In June 2013, Lukowich signed a contract with the Western Hockey League's Lethbridge Hurricanes to become the team's assistant coach. He was dismissed in February 2014, which led to a wrongful dismissal suit launched in April. The suit was settled in August 2014, with the Hurricanes issuing a statement that Lukowich had not been fired with cause.

==Personal life==
Lukowich and his wife Cara have two daughters. His father, Bernie Lukowich, played two seasons in the NHL with the St.
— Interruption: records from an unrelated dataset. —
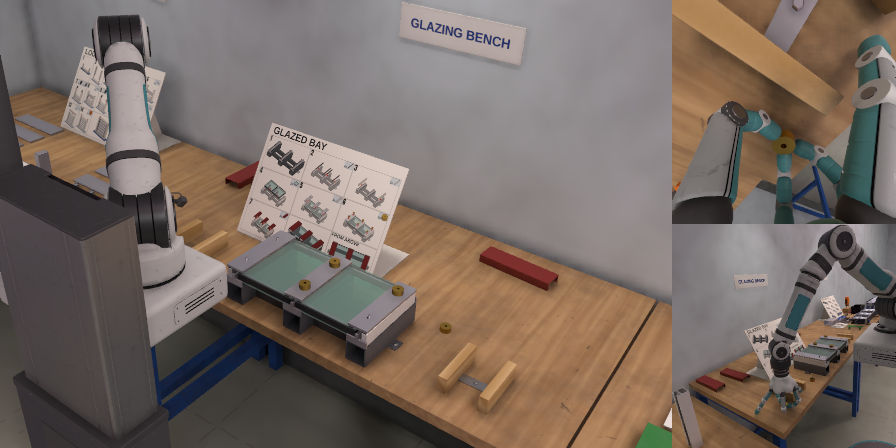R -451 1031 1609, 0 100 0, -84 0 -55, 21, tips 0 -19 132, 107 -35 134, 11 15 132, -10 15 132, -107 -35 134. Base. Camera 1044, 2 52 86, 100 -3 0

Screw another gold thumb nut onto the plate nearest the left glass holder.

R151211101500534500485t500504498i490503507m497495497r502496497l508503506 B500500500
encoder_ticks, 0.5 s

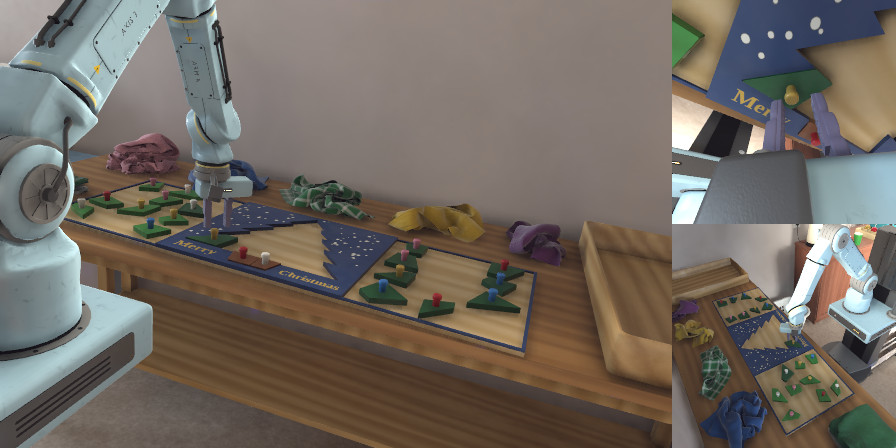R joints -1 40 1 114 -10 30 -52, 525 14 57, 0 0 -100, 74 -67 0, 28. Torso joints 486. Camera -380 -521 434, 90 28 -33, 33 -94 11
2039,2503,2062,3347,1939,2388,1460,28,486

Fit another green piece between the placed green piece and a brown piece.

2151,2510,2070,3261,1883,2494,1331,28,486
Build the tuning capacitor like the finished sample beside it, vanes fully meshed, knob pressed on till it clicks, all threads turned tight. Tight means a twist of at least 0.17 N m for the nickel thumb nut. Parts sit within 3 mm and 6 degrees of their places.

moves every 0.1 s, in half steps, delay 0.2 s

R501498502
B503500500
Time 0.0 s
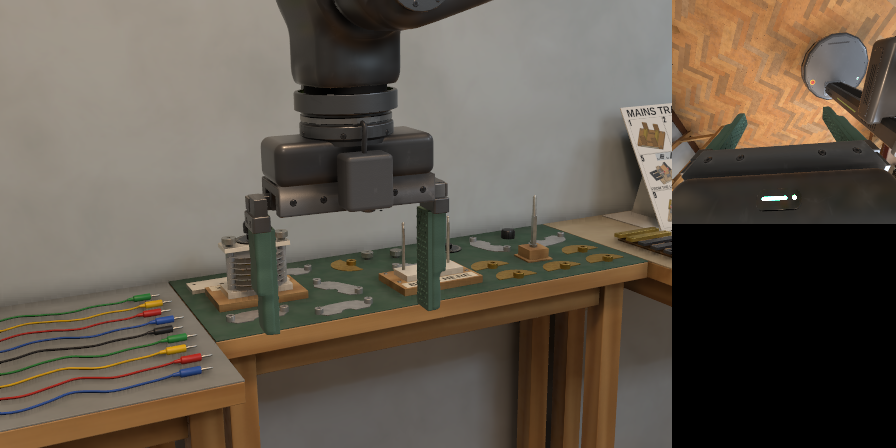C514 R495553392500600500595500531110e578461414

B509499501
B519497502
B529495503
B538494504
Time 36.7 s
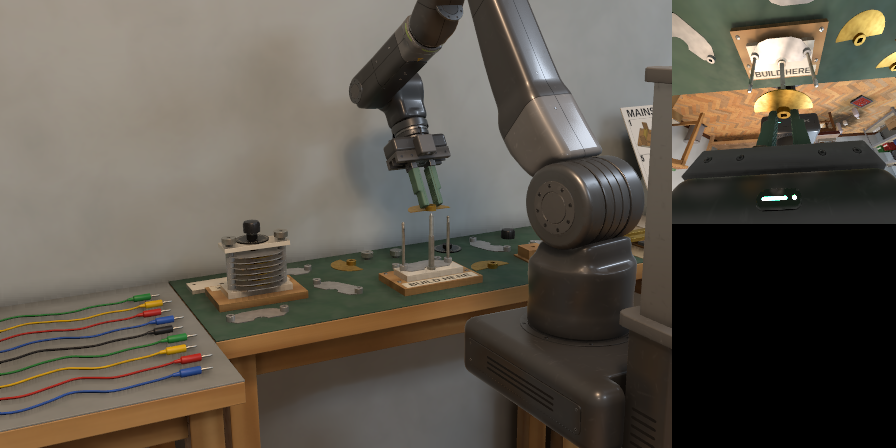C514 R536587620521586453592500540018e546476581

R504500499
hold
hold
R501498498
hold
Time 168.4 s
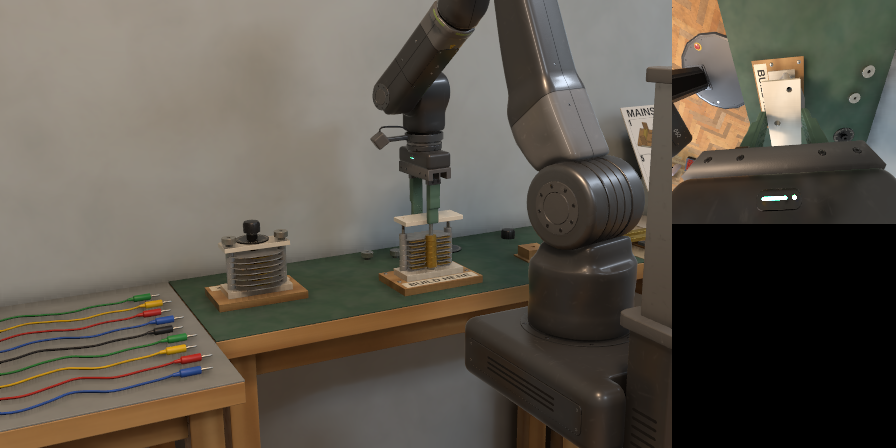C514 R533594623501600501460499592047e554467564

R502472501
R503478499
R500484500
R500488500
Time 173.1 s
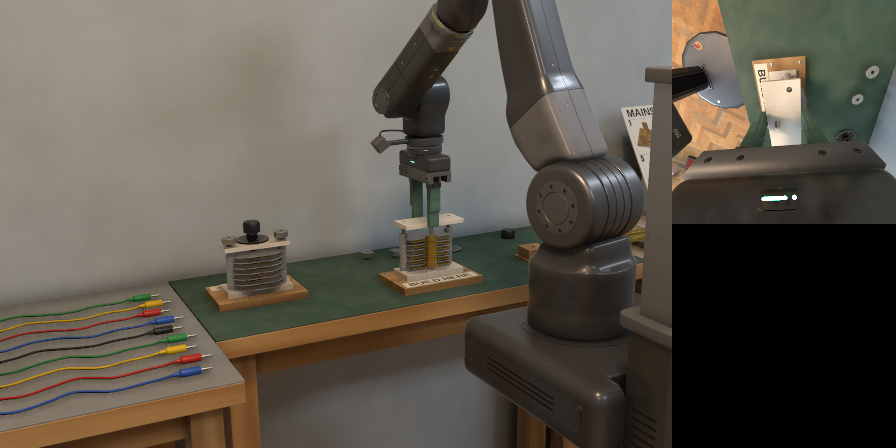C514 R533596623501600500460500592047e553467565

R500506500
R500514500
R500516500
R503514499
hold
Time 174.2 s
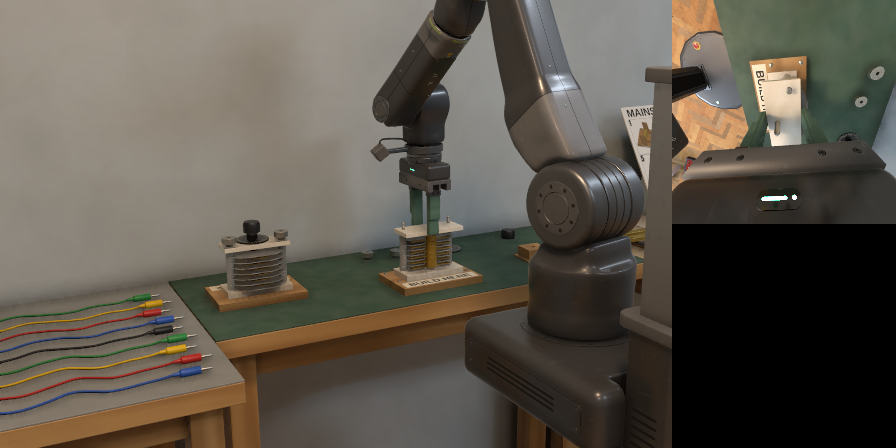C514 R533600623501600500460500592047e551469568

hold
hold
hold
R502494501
Louis Blues and Pittsburgh Penguins, as well as 21 games with the Calgary Cowboys of the World Hockey Association (WHA), while his cousin Morris Lukowich played 582 games in the NHL and 228 games in the WHA.
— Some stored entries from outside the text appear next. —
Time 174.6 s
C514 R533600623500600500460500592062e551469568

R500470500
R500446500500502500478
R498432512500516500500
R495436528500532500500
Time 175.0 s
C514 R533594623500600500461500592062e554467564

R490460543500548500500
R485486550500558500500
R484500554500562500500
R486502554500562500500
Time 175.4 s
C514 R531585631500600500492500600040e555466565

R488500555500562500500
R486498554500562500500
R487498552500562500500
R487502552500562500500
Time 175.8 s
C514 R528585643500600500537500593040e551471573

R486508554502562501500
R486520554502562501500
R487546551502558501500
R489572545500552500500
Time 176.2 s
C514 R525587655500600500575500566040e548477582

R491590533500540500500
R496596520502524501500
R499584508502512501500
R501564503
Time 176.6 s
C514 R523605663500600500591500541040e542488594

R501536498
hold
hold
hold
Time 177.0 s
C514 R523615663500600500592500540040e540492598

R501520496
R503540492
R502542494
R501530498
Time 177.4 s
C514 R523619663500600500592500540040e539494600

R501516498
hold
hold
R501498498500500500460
Lukowich resides in the Dallas/Fort Worth Metroplex, where he is in charge of hockey programs at local StarCenter ice rinks.

==Career statistics==
===Regular season and playoffs===
| | | Regular season | | Playoffs | | | | | | | | |
| Season | Team | League | GP | G | A | Pts | PIM | GP | G | A | Pts | PIM |
| 1992–93 | Kamloops Blazers | WHL | 1 | 0 | 0 | 0 | 0 | — | — | — | — | — |
| 1993–94 | Kamloops Blazers | WHL | 42 | 5 | 11 | 16 | 168 | 16 | 0 | 1 | 1 | 35 |
| 1994–95 | Kamloops Blazers | WHL | 63 | 10 | 35 | 45 | 125 | 18 | 0 | 7 | 7 | 21 |
| 1995–96 | Kamloops Blazers | WHL | 65 | 14 | 55 | 69 | 114 | 13 | 2 | 10 | 12 | 29 |
| 1996–97 | Michigan K-Wings | IHL | 69 | 2 | 6 | 8 | 77 | 4 | 0 | 1 | 1 | 2 |
| 1997–98 | Michigan K-Wings | IHL | 60 | 6 | 27 | 33 | 104 | 4 | 0 | 4 | 4 | 14 |
| 1997–98 | Dallas Stars | NHL | 4 | 0 | 1 | 1 | 2 | — | — | — | — | — |
| 1998–99 | Michigan K-Wings | IHL | 67 | 8 | 21 | 29 | 95 | — | — | — | — | — |
| 1998–99 | Dallas Stars | NHL | 14 | 1 | 2 | 3 | 19 | 8 | 0 | 1 | 1 | 4 |
| 1999–00 | Dallas Stars | NHL | 60 | 3 | 1 | 4 | 50 | — | — | — | — | — |
| 2000–01 | Dallas Stars | NHL | 80 | 4 | 10 | 14 | 76 | 10 | 1 | 0 | 1 | 4 |
| 2001–02 | Dallas Stars | NHL | 66 | 1 | 6 | 7 | 40 | — | — | — | — | — |
| 2002–03 | Tampa Bay Lightning | NHL | 70 | 1 | 14 | 15 | 46 | 9 | 0 | 1 | 1 | 2 |
| 2003–04 | Tampa Bay Lightning | NHL | 79 | 5 | 14 | 19 | 24 | 18 | 0 | 2 | 2 | 6 |
| 2004–05 | Fort Worth Brahmas | CHL | 16 | 3 | 5 | 8 | 33 | — | — | — | — | — |
| 2005–06 | New York Islanders | NHL | 57 | 1 | 12 | 13 | 32 | — | — | — | — | — |
| 2005–06 | New Jersey Devils | NHL | 18 | 1 | 7 | 8 | 8 | 9 | 0 | 0 | 0 | 4 |
| 2006–07 | New Jersey Devils | NHL | 75 | 4 | 8 | 12 | 36 | 11 | 0 | 1 | 1 | 2 |
| 2007–08 | Tampa Bay Lightning | NHL | 59 | 1 | 6 | 7 | 20 | — | — | — | — | — |
| 2008–09 | San Jose Sharks | NHL | 58 | 0 | 8 | 8 | 12 | 6 | 0 | 0 | 0 | 0 |
| 2009–10 | Texas Stars | AHL | 29 | 3 | 15 | 18 | 10 | — | — | — | — | — |
| 2009–10 | Vancouver Canucks | NHL | 13 | 1 | 1 | 2 | 4 | — | — | — | — | — |
| 2010–11 | Texas Stars | AHL | 67 | 4 | 23 | 27 | 59 | 6 | 1 | 0 | 1 | 2 |
| 2010–11 | Dallas Stars | NHL | 5 | 0 | 0 | 0 | 0 | — | — | — | — | — |
| 2011–12 | Texas Stars | AHL | 67 | 4 | 22 | 26 | 40 | — | — | — | — | — |
| NHL totals | 658 | 23 | 90 | 113 | 369 | 71 | 1 | 5 | 6 | 22 | | |

==Awards==
- Won the Stanley Cup with the Dallas Stars in 1999 and the Tampa Bay Lightning in 2004.